Вот уже четверть века, как мы переживаем непрерывные ужасы. Но до сих пор все же нам лично удавалось спасаться от страшного, и страшное выпадало на долю других. Что творилось и творится в России, где люди отданы во власть Сталиных и Ежовых! Миллионы людей, даже десятки миллионов — среди них несчетное количество детей — гибли и гибнут от голода, холода, расстрелов. То же в Китае. И рядом с нами в Испании, а потом в Германии, в Австрии. Действительно, остается только глядеть и холодеть, как Иван Ильич. Но у самого Толстого рассказ кончается неожиданными словами: вместо смерти был свет. Что они значат? Кто уполномочил Толстого сказать такое?

 

Действительно, Ивану Ильичу ничего не оставалось, как только «холодеть».

Но теперь совсем другой холод, тот, о котором писал Мандельштам: «В Европе холодно. В Италии темно. / Власть отвратительна, как руки брадобрея» («Ариост», 1935). И дело теперь другое — страшное дело тех, кто «делает историю»:

 

Но когда «не делаешь», когда думаешь, — то, что нам представляется последней, окончательной реальностью, вдруг превращается в фантасмагорию. Разве все эти Сталины, Муссолини, Гитлеры вечны? И разве их «победы» не призрачны? Чем больше они торжествуют, тем более явно обнаруживается (в иной перспективе) их ничтожность.  Нужно стараться не терять мужества и, как Иеремия и Иисус, под отвратительной «очевидностью» не забывать великой заповеди: «слушай Израиль».

 

В сердцевине всемирного ужаса Лев Исаакович говорит не об откровении только, но о спасении.

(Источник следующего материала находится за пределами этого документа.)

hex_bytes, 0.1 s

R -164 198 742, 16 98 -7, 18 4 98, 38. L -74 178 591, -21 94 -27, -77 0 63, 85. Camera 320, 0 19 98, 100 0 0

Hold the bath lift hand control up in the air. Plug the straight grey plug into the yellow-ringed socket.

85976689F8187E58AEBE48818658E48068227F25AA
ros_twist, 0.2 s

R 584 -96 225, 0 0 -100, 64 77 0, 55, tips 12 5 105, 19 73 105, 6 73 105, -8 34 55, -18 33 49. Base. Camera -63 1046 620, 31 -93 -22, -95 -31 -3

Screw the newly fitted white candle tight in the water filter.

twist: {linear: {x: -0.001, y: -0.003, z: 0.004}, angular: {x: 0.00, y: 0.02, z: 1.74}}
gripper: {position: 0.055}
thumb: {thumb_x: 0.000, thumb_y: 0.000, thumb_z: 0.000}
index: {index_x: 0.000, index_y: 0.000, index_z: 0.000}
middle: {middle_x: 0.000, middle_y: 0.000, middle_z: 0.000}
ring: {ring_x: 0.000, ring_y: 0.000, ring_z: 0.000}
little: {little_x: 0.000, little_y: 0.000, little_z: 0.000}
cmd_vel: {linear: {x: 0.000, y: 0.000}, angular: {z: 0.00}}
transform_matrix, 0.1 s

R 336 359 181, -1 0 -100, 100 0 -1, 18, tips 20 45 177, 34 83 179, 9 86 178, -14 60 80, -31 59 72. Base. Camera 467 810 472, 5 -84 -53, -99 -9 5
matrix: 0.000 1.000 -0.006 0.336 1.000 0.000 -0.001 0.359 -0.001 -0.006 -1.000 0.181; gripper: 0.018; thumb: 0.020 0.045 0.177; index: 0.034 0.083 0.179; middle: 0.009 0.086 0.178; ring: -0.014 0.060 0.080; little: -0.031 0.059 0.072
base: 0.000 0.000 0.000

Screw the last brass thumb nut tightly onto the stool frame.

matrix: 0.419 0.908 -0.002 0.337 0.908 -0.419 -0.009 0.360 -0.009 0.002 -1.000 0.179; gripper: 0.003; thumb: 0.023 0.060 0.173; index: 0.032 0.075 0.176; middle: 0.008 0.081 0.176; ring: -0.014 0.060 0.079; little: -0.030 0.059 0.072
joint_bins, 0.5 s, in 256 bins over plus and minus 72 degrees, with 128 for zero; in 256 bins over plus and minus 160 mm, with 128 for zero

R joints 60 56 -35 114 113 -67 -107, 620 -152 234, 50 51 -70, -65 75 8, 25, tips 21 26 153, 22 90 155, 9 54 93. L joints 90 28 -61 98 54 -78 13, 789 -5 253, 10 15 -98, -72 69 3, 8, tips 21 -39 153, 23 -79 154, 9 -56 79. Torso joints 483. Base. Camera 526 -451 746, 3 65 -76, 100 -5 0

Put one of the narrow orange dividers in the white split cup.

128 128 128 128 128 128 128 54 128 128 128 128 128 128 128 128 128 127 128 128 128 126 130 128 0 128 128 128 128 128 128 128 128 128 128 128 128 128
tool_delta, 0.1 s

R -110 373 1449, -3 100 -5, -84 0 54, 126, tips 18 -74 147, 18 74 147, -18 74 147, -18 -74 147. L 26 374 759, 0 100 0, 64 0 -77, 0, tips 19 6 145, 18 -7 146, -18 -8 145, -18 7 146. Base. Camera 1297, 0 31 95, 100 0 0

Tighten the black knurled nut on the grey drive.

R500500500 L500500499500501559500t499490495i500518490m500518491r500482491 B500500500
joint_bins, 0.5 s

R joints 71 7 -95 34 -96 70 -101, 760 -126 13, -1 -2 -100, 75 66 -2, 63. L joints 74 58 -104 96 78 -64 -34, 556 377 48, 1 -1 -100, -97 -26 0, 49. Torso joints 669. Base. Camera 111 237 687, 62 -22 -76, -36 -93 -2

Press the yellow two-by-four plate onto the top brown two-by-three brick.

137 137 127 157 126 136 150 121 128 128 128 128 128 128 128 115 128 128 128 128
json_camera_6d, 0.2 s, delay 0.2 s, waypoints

О спасении не единого человека, но целого мира. И ссылается на слова пророка: «Он проглотит смерть победою, и отрет Г‑сподь Б‑г слезы со всех лиц, и снимет поношение с народа Своего по всей земле; ибо так говорит Г‑сподь» (Ис., 25:8).

 

Мышление Иерусалима совсем иное. Вы помните Апокалипсис. Непобедимый зверь, все несчастия и ужасы… Затем приходит пророк, и слезы отерты. У греков нет этой мысли, нет ее и у индусов. Она только в Библии.  Уже в «Откровении смерти» я указал, что начало истины в смерти. Вера есть лишь приготовление к смерти, то есть к истине, о котором говорил Сократ. Только там исчезает область принуждения и начинается царство свободы…

 

Шестов умер 19 ноября 1938 года. Последние слова его были: «Теперь мне спокойно». Когда дочь философа прибежала в больницу, медицинская сестра сказала ей: «Ваш отец скончался. Он провел спокойную ночь. Я его видела в семь часов утра и проверила его пульс. Он бился ровно. Он сказал мне с доброй улыбкой: “Я очень устал”».

На его могилу близкие бросили маленькие крупинки земли, привезенные им весной 1936 года из Палестины. Его ученик и друг Фондан погиб 3 октября 1944 года в Освенциме.